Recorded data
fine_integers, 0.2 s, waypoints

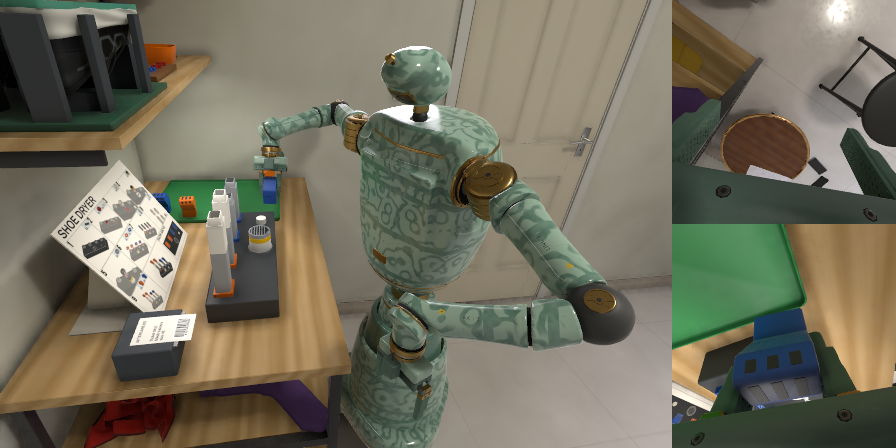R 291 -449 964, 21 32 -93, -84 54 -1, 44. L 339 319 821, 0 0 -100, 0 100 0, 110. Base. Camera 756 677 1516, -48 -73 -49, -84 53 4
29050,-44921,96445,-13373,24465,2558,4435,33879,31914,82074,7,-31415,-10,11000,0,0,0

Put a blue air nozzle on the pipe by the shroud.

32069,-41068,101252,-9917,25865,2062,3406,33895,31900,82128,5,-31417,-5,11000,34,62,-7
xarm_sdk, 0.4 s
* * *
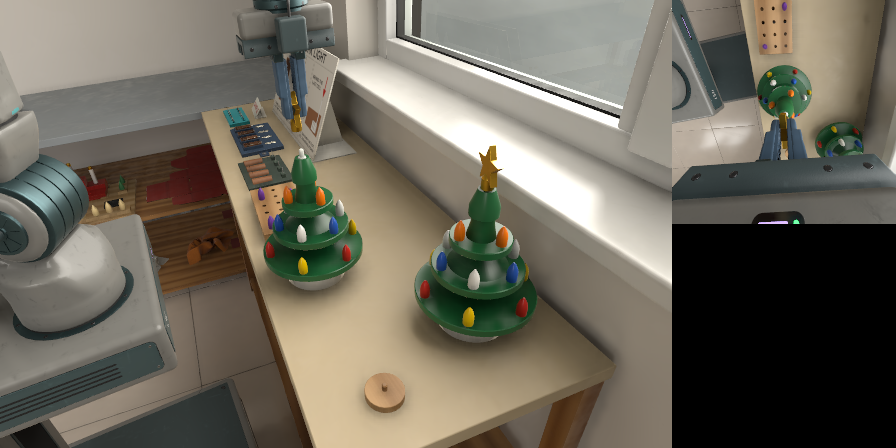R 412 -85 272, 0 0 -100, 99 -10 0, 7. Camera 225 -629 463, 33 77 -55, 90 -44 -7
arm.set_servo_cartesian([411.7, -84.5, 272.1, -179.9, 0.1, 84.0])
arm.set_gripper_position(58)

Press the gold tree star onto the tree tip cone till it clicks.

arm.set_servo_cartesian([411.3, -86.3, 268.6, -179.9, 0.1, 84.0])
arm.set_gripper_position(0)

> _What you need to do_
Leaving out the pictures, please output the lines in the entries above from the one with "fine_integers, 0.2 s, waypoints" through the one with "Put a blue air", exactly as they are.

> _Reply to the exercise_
fine_integers, 0.2 s, waypoints

R 291 -449 964, 21 32 -93, -84 54 -1, 44. L 339 319 821, 0 0 -100, 0 100 0, 110. Base. Camera 756 677 1516, -48 -73 -49, -84 53 4
29050,-44921,96445,-13373,24465,2558,4435,33879,31914,82074,7,-31415,-10,11000,0,0,0

Put a blue air nozzle on the pipe by the shroud.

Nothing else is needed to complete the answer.